2024-02-29
CISA: Ivanti Mitigations Might Not Be Effective
In a joint cybersecurity advisory, the US Cybersecurity and Infrastructure Security Agency (CISA), along with the FBI, the Multi-State Information Sharing and Analysis Center (MS-ISAC), and cybersecurity agencies from Australia, Canada, New Zealand, and the UK, notes that threat actors are actively exploiting known vulnerabilities in Ivanti Connect Secure and Policy Secure gateways. Of particular concern, CISA has determined ”that the Ivanti Integrity Checker Tool (ICT) is not sufficient to detect compromise and that a cyber threat actor may be able to gain root-level persistence despite issuing factory resets.”
Editor's Note
At this point, incident response to Ivanti compromises is complicated by incorrectly applied mitigations, overwritten configurations and several similar vulnerabilities that are not always easy to tell apart. In addition, attackers may have found new vulnerabilities not covered by currently available mitigations and patches.
Johannes Ullrich
Threat actors are able to deceive Ivanti's internal and external ICT, resulting in failure to detect compromise.

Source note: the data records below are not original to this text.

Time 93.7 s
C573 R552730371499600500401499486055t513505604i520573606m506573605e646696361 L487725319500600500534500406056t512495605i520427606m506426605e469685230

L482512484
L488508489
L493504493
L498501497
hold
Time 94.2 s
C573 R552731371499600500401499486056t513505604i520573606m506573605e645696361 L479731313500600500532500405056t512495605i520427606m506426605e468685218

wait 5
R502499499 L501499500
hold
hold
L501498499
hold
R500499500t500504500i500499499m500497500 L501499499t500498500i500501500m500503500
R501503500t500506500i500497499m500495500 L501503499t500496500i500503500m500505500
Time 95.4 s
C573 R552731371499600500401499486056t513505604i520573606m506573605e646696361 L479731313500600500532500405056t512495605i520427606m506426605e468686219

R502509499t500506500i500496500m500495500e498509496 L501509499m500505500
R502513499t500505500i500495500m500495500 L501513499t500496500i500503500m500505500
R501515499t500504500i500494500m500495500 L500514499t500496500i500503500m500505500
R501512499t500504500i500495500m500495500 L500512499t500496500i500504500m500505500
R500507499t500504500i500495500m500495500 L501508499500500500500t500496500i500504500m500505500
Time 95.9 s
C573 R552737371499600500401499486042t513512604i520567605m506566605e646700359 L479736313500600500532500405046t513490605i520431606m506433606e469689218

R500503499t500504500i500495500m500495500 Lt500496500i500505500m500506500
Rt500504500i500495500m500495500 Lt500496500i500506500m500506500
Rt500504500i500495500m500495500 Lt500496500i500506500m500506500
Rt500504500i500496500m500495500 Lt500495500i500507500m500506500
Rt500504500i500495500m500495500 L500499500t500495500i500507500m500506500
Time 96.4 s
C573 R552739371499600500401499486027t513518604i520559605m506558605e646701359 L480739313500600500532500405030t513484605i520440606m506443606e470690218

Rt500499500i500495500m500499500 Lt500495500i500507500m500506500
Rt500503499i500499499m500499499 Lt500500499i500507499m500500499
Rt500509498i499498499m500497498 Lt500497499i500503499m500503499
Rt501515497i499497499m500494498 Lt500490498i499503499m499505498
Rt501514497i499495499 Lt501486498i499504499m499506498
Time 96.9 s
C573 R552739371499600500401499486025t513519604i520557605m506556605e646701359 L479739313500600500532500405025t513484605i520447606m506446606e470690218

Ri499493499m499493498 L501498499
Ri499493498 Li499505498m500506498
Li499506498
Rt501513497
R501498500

Imagine bypassing secure boot, such that whatever payload you've added passes muster as genuine code? So, yeah, a big deal. What this means is you need to grab the IOC's from the CISA message, and use them with other tools (in addition to the most recent ICT) to detect compromise. Assume compromise until proven otherwise. Resetting devices, all accounts. Assume that threat actors are able to get admin on LDAP connected accounts, such as your domain controllers. The CISA bulletin has a litany of mitigations, chief among them is limiting access, strengthening authentication and keeping things patched. If you do discover you've been tipped, please report it to IC3, your local FBI field office or CISA. They can help.